Building on the success of the NASA-JAXA Tropical Rainfall Measuring Mission (TRMM), GPM will begin the measurement of global precipitation, a key climate factor. It is an international collaboration that includes NASA and JAXA, with anticipated contributions of data from other international partners.

GPM is also the cornerstone of the multinational Committee on Earth Observation Satellites Precipitation Constellation that addresses one of the key observations of the Global Earth Observation System of Systems. The heart of the GPM mission is a space-borne core observatory which serves as a reference standard to unify measurements from a constellation of multinational research and operational satellites carrying microwave sensors.

GPM will provide uniformly calibrated precipitation measurements globally every 2 to 4 hours for scientific research and societal applications.
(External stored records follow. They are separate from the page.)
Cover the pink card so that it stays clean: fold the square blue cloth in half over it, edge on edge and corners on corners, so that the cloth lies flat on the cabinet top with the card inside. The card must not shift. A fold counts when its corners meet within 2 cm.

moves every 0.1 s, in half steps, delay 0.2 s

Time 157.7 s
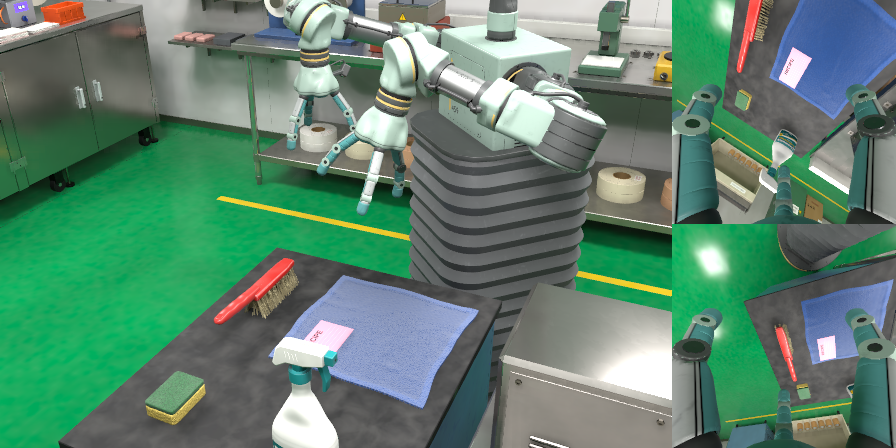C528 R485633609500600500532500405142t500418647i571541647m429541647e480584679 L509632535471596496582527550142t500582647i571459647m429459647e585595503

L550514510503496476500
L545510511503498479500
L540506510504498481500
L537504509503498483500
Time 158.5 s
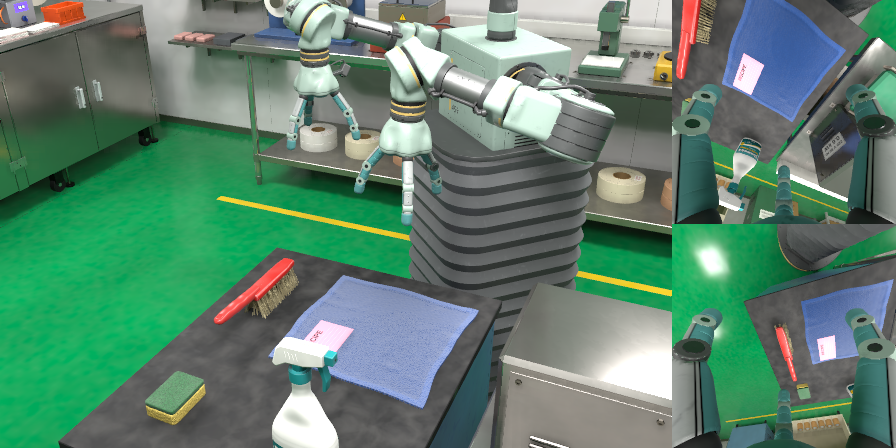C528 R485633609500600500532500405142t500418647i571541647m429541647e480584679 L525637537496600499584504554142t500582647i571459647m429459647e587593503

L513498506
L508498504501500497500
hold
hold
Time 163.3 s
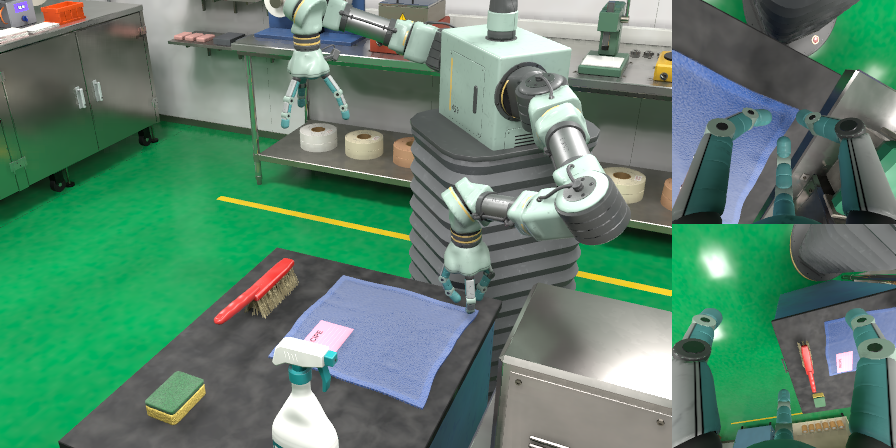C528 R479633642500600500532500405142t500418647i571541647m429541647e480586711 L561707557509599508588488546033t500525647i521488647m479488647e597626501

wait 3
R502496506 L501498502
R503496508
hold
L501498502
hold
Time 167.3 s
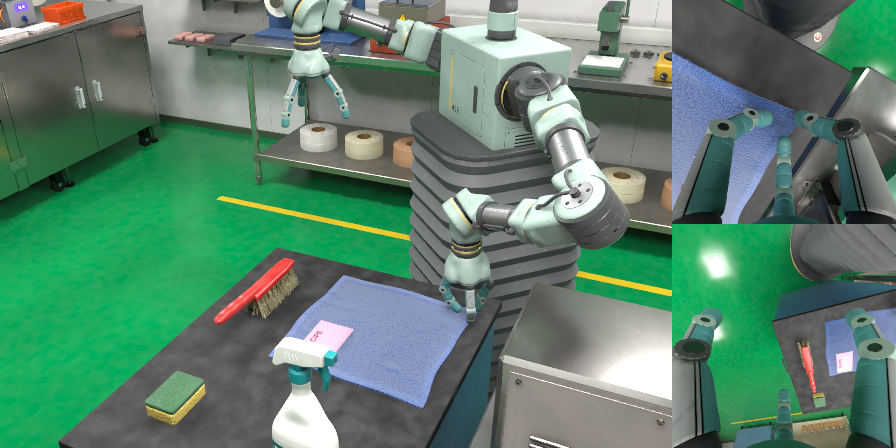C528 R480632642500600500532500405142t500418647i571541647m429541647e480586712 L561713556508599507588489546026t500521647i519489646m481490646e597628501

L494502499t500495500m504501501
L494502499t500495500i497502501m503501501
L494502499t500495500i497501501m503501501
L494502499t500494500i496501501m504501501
For the first time, the GPM core observatory sensor measurements will make detailed observations of precipitation particle size distribution, which is key to improving the accuracy of precipitation estimates by microwave radiometers and radars.

The GPM core observatory will carry a Dual-frequency Precipitation Radar (DPR), which operates at Ku and Ka band frequencies, and a multi-channel GPM Microwave Imager (GMI) operating from 10-183 GHz. The DPR will have greater measurement sensitivity to light rain and snowfall compared to the TRMM radar. The GMI uses a set of frequencies that have been optimized to retrieve heavy, moderate, and light precipitation estimates.

Through the agreement, NASA is responsible for the GPM core observatory spacecraft bus, the GMI carried by it, and a second GMI to be flown on a partner-provided Low-Inclination Observatory. JAXA will supply the DPR for the core observatory, an H-IIA rocket for the core observatory’s launch in July 2013 and data from a conical-scanning microwave imager on the upcoming Global Change Observation Mission satellite.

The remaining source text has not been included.